A clumsy diplomatic dance

By Cai Hong (China Daily) Updated: 2014-08-06 07:04

Abe has said a possible breakthrough on the issue might prompt him to call a snap election in September.

It is not just the Abe's diplomacy that the US is unhappy with, the right-wing administration's attempts to whitewash Japan's past is also making many in the US uneasy.

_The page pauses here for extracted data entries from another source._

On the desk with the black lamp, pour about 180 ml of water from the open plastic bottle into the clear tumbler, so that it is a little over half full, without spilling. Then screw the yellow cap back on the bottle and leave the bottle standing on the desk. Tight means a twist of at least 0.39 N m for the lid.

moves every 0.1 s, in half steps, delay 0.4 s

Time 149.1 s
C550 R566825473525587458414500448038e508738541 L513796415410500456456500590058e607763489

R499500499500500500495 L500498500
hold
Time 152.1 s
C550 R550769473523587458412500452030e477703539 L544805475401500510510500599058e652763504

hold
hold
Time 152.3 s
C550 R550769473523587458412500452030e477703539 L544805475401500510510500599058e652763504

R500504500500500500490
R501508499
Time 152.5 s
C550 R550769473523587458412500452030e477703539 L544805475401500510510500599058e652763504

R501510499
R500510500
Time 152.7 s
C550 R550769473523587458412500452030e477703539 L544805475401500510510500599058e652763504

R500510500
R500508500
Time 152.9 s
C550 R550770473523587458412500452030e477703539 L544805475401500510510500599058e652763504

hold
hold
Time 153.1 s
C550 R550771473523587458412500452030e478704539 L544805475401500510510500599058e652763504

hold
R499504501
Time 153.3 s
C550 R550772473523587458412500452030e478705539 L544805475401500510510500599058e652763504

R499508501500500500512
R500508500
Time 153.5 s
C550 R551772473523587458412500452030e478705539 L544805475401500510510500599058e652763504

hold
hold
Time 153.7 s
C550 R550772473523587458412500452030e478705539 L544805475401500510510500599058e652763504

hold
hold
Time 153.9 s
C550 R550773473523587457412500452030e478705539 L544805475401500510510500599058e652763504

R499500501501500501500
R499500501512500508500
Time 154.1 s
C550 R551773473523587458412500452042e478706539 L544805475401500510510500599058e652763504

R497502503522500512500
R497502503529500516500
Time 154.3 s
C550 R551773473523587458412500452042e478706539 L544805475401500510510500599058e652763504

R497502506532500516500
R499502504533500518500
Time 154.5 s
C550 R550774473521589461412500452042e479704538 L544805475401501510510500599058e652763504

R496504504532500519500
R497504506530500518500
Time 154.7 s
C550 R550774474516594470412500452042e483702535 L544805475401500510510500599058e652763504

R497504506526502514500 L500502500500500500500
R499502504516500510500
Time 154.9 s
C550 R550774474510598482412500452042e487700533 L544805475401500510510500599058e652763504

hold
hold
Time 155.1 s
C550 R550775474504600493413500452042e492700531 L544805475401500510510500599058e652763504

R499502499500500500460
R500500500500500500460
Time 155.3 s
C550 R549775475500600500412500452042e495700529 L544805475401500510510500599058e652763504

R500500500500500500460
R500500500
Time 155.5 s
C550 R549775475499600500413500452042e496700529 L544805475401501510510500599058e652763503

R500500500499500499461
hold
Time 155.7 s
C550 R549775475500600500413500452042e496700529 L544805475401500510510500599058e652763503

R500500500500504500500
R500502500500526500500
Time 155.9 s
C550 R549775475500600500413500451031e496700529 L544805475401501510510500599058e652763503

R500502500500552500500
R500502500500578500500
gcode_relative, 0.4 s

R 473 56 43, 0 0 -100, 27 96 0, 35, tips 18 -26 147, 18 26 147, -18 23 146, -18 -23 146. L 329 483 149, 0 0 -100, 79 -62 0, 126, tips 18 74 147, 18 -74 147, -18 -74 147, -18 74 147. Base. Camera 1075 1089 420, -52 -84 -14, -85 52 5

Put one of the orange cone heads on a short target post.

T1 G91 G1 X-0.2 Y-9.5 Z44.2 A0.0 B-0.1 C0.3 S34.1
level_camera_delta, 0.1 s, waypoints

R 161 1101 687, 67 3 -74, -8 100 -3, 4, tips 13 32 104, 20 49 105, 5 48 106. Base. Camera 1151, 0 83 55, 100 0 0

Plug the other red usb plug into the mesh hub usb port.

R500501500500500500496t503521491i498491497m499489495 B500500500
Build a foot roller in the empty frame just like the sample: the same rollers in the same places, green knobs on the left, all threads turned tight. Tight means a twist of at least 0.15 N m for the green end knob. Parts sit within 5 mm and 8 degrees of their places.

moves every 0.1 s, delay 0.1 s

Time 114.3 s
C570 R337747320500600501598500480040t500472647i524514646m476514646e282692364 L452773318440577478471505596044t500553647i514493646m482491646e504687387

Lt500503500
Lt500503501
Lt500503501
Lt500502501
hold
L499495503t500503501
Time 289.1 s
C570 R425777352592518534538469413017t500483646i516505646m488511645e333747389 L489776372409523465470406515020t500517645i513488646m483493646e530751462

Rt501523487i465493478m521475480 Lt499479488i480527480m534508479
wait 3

In October last year, Kerry and US Defense Secretary Chuck Hagel made themselves serve as an example to Abe and his Cabinet members by paying their respects for fallen Japanese soldiers to a cemetery in Tokyo. Anyone with any sense knows they were sending the message that it should be this cemetery, rather than the controversial Yasukuni Shrine, where Japanese officials should go to honor those that died in war. But Abe chose to ignore their message and, instead, visited the Yasukuni Shrine in December.

Will Abe now fly to Pyongyang in defiance of the US warning? Will he insist on welcoming Putin in Tokyo in autumn?

Should Abe proceed with either or both these plans the divide that has appeared between the two allies will widen. Yet, however much Abe would like to break away from his country's post-war regime, which, in his words, was created by the US occupying forces, he cannot design Japan's diplomatic strategy without US consent.

Thus he is hopping from one horn to the other in his dilemma.